Que la juventud me perdone las expresiones que acabo de pronunciar, me las dicta la verdad y no la preocupación. Joven también yo, sé que la juventud, siempre generosa en sus aspiraciones, se extravía por inexperto e irreflexivo entusiasmo, nunca por premeditado egoísmo.

Cuando se ponen en manos de la juventud escritores que ultrajan la moral enseñando el vicio y haciéndolo amable, por presentarlo vestido y adornado con las galas de la poesía, se hace traición a los sagrados deberes sociales, pues la corrupción prematura de la juventud es una enfermedad lenta pero terrible que, consumiendo poco a poco la moralidad de los pueblos, acaba por envilecerlos; y pueblo envilecido, pueblo muerto en el orden social.
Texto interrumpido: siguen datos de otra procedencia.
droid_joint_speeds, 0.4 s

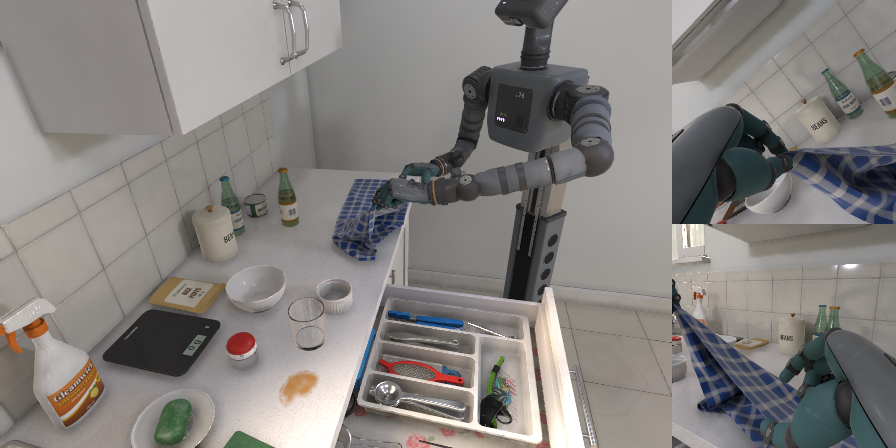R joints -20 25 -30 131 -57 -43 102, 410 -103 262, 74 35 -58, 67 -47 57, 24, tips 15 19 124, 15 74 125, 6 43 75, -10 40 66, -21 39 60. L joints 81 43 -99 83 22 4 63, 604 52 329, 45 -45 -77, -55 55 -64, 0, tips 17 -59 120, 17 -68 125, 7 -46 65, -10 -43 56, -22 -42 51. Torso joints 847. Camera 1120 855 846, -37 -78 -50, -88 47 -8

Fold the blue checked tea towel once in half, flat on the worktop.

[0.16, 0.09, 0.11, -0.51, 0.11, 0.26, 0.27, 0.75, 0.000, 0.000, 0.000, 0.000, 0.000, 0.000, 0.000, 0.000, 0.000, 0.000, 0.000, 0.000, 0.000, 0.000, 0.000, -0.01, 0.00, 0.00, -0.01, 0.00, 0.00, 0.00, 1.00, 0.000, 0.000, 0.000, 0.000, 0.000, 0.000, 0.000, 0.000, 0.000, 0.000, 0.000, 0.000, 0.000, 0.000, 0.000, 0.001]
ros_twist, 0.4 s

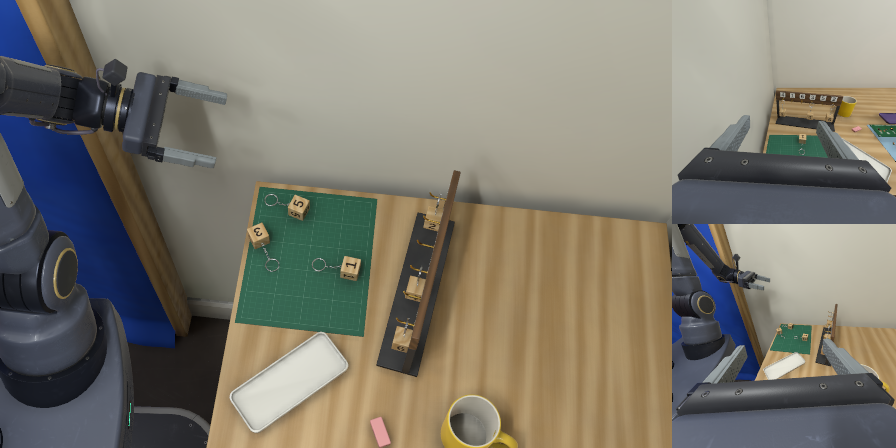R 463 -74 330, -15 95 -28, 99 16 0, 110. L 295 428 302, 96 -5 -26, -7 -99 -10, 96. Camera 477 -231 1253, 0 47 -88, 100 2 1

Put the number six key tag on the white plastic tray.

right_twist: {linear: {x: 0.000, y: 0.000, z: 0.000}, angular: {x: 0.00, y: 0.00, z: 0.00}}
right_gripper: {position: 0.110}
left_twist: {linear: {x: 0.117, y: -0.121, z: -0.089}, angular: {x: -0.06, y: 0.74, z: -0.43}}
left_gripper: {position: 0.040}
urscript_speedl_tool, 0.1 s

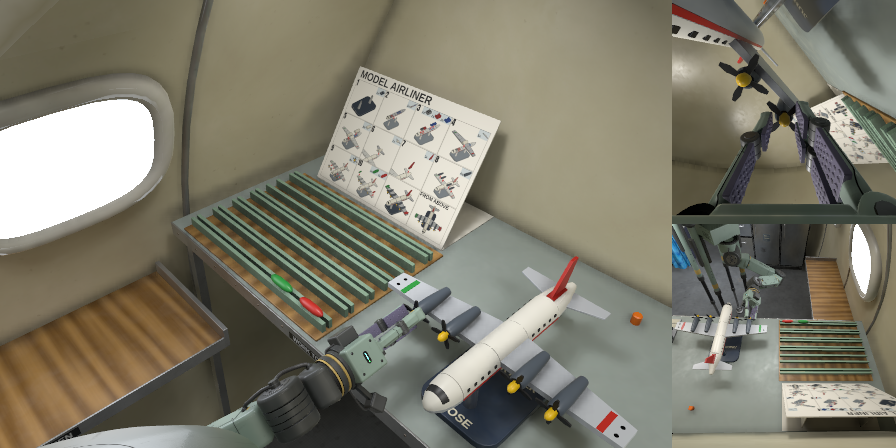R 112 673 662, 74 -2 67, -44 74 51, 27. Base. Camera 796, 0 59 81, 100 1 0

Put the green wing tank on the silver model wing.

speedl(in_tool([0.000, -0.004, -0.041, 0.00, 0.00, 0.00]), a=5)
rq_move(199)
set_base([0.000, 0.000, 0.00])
Si quieren los bardos de América merecer bien de su patria, no le hagan traición; inspiración elevada, noble y sublime tiene el cristianismo, pero necesitan los poetas americanos cantar lo que siente su corazón y no remedar los sentimientos de otros poetas extranjeros, atormentados por afectos e ideas enteramente extrañas a los pueblos americanos. ¡Cuán tristemente asombrado queda uno cuando oye a algunos poetas americanos cantar, expresando en sus cantares los sentimientos de pueblos y naciones trabajados por terribles sacudimientos morales! ¡Desesperación de la vida, cuando el pueblo vive de esperanza, anhelando por el bienestar con que le brindan su índole pacífica y sencilla, y su misma juventud social! ¡Escepticismo materialista, cuando las naciones americanas no han apostatado de sus creencias religiosas! ¡Oh, no! ¡La América no está, no, condenada al suicidio nacional! Si la poesía americana es inmoral, no es la poesía del pueblo americano.